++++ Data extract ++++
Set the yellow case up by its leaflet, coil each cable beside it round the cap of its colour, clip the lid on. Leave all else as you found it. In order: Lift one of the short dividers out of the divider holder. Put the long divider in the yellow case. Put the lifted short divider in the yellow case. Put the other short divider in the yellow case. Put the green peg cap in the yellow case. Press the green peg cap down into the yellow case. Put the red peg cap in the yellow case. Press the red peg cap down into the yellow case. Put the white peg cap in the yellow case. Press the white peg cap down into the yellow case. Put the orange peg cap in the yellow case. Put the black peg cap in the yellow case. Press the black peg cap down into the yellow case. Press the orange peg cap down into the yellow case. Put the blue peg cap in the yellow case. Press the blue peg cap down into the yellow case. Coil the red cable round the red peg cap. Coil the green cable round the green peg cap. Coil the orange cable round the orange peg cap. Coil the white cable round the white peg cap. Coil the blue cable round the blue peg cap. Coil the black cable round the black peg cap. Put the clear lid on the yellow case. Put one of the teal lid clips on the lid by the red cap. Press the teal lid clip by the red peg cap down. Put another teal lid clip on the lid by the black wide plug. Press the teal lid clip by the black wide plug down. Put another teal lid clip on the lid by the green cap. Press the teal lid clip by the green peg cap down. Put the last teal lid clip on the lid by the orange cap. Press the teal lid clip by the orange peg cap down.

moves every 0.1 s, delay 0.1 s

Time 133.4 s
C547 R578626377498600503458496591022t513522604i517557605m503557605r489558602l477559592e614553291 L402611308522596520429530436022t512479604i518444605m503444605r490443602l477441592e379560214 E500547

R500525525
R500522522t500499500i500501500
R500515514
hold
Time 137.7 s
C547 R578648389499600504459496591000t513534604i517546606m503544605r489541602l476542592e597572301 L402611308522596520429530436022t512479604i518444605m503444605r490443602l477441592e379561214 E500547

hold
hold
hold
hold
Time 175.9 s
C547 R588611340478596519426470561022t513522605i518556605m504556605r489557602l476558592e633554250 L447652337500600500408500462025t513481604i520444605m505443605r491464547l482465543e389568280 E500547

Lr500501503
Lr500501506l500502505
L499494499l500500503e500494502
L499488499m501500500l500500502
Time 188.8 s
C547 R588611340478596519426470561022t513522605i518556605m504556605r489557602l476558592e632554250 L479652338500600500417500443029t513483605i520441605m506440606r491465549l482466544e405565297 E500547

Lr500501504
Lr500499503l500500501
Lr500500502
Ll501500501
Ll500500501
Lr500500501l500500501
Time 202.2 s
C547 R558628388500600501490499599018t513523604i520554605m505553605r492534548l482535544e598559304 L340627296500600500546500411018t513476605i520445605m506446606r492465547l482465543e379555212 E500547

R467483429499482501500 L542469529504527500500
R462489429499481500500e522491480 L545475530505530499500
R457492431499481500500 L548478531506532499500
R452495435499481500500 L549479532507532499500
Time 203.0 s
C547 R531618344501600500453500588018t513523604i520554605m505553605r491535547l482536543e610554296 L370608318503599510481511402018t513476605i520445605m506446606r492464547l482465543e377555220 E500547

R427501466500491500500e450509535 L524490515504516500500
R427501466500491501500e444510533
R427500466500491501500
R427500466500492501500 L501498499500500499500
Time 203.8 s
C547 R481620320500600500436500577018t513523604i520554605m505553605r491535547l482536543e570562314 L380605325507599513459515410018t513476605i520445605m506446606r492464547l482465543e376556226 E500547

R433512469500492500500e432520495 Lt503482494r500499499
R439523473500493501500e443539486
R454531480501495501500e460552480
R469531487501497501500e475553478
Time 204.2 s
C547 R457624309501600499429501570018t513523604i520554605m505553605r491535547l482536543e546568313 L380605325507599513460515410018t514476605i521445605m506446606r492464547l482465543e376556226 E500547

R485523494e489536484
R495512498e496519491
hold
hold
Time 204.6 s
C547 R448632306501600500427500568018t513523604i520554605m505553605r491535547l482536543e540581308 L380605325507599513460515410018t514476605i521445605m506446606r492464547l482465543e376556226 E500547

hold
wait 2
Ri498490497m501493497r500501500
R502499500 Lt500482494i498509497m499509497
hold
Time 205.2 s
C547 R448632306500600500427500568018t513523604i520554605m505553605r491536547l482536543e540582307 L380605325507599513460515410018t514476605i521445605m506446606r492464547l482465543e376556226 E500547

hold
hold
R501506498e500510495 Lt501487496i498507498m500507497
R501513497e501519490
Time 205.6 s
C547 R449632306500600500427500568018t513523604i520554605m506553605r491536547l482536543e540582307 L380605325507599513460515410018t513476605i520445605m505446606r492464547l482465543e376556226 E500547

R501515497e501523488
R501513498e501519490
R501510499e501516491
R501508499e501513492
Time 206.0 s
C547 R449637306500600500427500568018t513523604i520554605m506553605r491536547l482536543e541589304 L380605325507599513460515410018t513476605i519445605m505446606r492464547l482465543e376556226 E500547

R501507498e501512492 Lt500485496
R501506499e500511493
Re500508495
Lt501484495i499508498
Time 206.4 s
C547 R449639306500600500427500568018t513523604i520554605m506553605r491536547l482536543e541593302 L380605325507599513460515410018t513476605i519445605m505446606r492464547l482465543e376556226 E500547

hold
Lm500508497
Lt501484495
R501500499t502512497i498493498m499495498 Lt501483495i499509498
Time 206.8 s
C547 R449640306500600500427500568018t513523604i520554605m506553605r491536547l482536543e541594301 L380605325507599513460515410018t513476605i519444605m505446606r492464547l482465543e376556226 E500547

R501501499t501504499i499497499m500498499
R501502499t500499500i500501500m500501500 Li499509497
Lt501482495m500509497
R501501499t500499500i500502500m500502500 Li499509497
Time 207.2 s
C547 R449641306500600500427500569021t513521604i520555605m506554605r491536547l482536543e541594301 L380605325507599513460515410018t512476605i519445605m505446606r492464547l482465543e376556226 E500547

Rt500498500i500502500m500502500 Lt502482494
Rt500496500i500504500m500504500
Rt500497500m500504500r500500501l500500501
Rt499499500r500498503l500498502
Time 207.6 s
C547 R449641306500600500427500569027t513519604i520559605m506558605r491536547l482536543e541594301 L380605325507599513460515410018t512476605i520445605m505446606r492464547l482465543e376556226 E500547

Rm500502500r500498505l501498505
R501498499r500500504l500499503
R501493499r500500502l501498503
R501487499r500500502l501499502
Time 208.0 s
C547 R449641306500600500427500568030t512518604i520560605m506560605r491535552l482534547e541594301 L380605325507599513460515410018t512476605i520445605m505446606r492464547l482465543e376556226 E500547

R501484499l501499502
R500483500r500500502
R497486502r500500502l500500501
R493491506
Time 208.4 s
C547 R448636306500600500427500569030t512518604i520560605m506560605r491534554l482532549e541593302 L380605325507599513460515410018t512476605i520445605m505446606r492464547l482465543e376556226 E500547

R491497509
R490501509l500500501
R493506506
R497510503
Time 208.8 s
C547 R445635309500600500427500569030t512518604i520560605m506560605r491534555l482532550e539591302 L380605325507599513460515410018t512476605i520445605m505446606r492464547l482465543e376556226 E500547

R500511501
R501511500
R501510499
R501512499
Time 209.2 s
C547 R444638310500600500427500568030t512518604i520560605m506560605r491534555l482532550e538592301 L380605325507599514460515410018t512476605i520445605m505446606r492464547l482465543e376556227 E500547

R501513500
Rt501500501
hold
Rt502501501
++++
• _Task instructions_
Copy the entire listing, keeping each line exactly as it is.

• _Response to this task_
Set the yellow case up by its leaflet, coil each cable beside it round the cap of its colour, clip the lid on. Leave all else as you found it. In order: Lift one of the short dividers out of the divider holder. Put the long divider in the yellow case. Put the lifted short divider in the yellow case. Put the other short divider in the yellow case. Put the green peg cap in the yellow case. Press the green peg cap down into the yellow case. Put the red peg cap in the yellow case. Press the red peg cap down into the yellow case. Put the white peg cap in the yellow case. Press the white peg cap down into the yellow case. Put the orange peg cap in the yellow case. Put the black peg cap in the yellow case. Press the black peg cap down into the yellow case. Press the orange peg cap down into the yellow case. Put the blue peg cap in the yellow case. Press the blue peg cap down into the yellow case. Coil the red cable round the red peg cap. Coil the green cable round the green peg cap. Coil the orange cable round the orange peg cap. Coil the white cable round the white peg cap. Coil the blue cable round the blue peg cap. Coil the black cable round the black peg cap. Put the clear lid on the yellow case. Put one of the teal lid clips on the lid by the red cap. Press the teal lid clip by the red peg cap down. Put another teal lid clip on the lid by the black wide plug. Press the teal lid clip by the black wide plug down. Put another teal lid clip on the lid by the green cap. Press the teal lid clip by the green peg cap down. Put the last teal lid clip on the lid by the orange cap. Press the teal lid clip by the orange peg cap down.

moves every 0.1 s, delay 0.1 s

Time 133.4 s
C547 R578626377498600503458496591022t513522604i517557605m503557605r489558602l477559592e614553291 L402611308522596520429530436022t512479604i518444605m503444605r490443602l477441592e379560214 E500547

R500525525
R500522522t500499500i500501500
R500515514
hold
Time 137.7 s
C547 R578648389499600504459496591000t513534604i517546606m503544605r489541602l476542592e597572301 L402611308522596520429530436022t512479604i518444605m503444605r490443602l477441592e379561214 E500547

hold
hold
hold
hold
Time 175.9 s
C547 R588611340478596519426470561022t513522605i518556605m504556605r489557602l476558592e633554250 L447652337500600500408500462025t513481604i520444605m505443605r491464547l482465543e389568280 E500547

Lr500501503
Lr500501506l500502505
L499494499l500500503e500494502
L499488499m501500500l500500502
Time 188.8 s
C547 R588611340478596519426470561022t513522605i518556605m504556605r489557602l476558592e632554250 L479652338500600500417500443029t513483605i520441605m506440606r491465549l482466544e405565297 E500547

Lr500501504
Lr500499503l500500501
Lr500500502
Ll501500501
Ll500500501
Lr500500501l500500501
Time 202.2 s
C547 R558628388500600501490499599018t513523604i520554605m505553605r492534548l482535544e598559304 L340627296500600500546500411018t513476605i520445605m506446606r492465547l482465543e379555212 E500547

R467483429499482501500 L542469529504527500500
R462489429499481500500e522491480 L545475530505530499500
R457492431499481500500 L548478531506532499500
R452495435499481500500 L549479532507532499500
Time 203.0 s
C547 R531618344501600500453500588018t513523604i520554605m505553605r491535547l482536543e610554296 L370608318503599510481511402018t513476605i520445605m506446606r492464547l482465543e377555220 E500547

R427501466500491500500e450509535 L524490515504516500500
R427501466500491501500e444510533
R427500466500491501500
R427500466500492501500 L501498499500500499500
Time 203.8 s
C547 R481620320500600500436500577018t513523604i520554605m505553605r491535547l482536543e570562314 L380605325507599513459515410018t513476605i520445605m506446606r492464547l482465543e376556226 E500547

R433512469500492500500e432520495 Lt503482494r500499499
R439523473500493501500e443539486
R454531480501495501500e460552480
R469531487501497501500e475553478
Time 204.2 s
C547 R457624309501600499429501570018t513523604i520554605m505553605r491535547l482536543e546568313 L380605325507599513460515410018t514476605i521445605m506446606r492464547l482465543e376556226 E500547

R485523494e489536484
R495512498e496519491
hold
hold
Time 204.6 s
C547 R448632306501600500427500568018t513523604i520554605m505553605r491535547l482536543e540581308 L380605325507599513460515410018t514476605i521445605m506446606r492464547l482465543e376556226 E500547

hold
wait 2
Ri498490497m501493497r500501500
R502499500 Lt500482494i498509497m499509497
hold
Time 205.2 s
C547 R448632306500600500427500568018t513523604i520554605m505553605r491536547l482536543e540582307 L380605325507599513460515410018t514476605i521445605m506446606r492464547l482465543e376556226 E500547

hold
hold
R501506498e500510495 Lt501487496i498507498m500507497
R501513497e501519490
Time 205.6 s
C547 R449632306500600500427500568018t513523604i520554605m506553605r491536547l482536543e540582307 L380605325507599513460515410018t513476605i520445605m505446606r492464547l482465543e376556226 E500547

R501515497e501523488
R501513498e501519490
R501510499e501516491
R501508499e501513492
Time 206.0 s
C547 R449637306500600500427500568018t513523604i520554605m506553605r491536547l482536543e541589304 L380605325507599513460515410018t513476605i519445605m505446606r492464547l482465543e376556226 E500547

R501507498e501512492 Lt500485496
R501506499e500511493
Re500508495
Lt501484495i499508498
Time 206.4 s
C547 R449639306500600500427500568018t513523604i520554605m506553605r491536547l482536543e541593302 L380605325507599513460515410018t513476605i519445605m505446606r492464547l482465543e376556226 E500547

hold
Lm500508497
Lt501484495
R501500499t502512497i498493498m499495498 Lt501483495i499509498
Time 206.8 s
C547 R449640306500600500427500568018t513523604i520554605m506553605r491536547l482536543e541594301 L380605325507599513460515410018t513476605i519444605m505446606r492464547l482465543e376556226 E500547

R501501499t501504499i499497499m500498499
R501502499t500499500i500501500m500501500 Li499509497
Lt501482495m500509497
R501501499t500499500i500502500m500502500 Li499509497
Time 207.2 s
C547 R449641306500600500427500569021t513521604i520555605m506554605r491536547l482536543e541594301 L380605325507599513460515410018t512476605i519445605m505446606r492464547l482465543e376556226 E500547

Rt500498500i500502500m500502500 Lt502482494
Rt500496500i500504500m500504500
Rt500497500m500504500r500500501l500500501
Rt499499500r500498503l500498502
Time 207.6 s
C547 R449641306500600500427500569027t513519604i520559605m506558605r491536547l482536543e541594301 L380605325507599513460515410018t512476605i520445605m505446606r492464547l482465543e376556226 E500547

Rm500502500r500498505l501498505
R501498499r500500504l500499503
R501493499r500500502l501498503
R501487499r500500502l501499502
Time 208.0 s
C547 R449641306500600500427500568030t512518604i520560605m506560605r491535552l482534547e541594301 L380605325507599513460515410018t512476605i520445605m505446606r492464547l482465543e376556226 E500547

R501484499l501499502
R500483500r500500502
R497486502r500500502l500500501
R493491506
Time 208.4 s
C547 R448636306500600500427500569030t512518604i520560605m506560605r491534554l482532549e541593302 L380605325507599513460515410018t512476605i520445605m505446606r492464547l482465543e376556226 E500547

R491497509
R490501509l500500501
R493506506
R497510503
Time 208.8 s
C547 R445635309500600500427500569030t512518604i520560605m506560605r491534555l482532550e539591302 L380605325507599513460515410018t512476605i520445605m505446606r492464547l482465543e376556226 E500547

R500511501
R501511500
R501510499
R501512499
Time 209.2 s
C547 R444638310500600500427500568030t512518604i520560605m506560605r491534555l482532550e538592301 L380605325507599514460515410018t512476605i520445605m505446606r492464547l482465543e376556227 E500547

R501513500
Rt501500501
hold
Rt502501501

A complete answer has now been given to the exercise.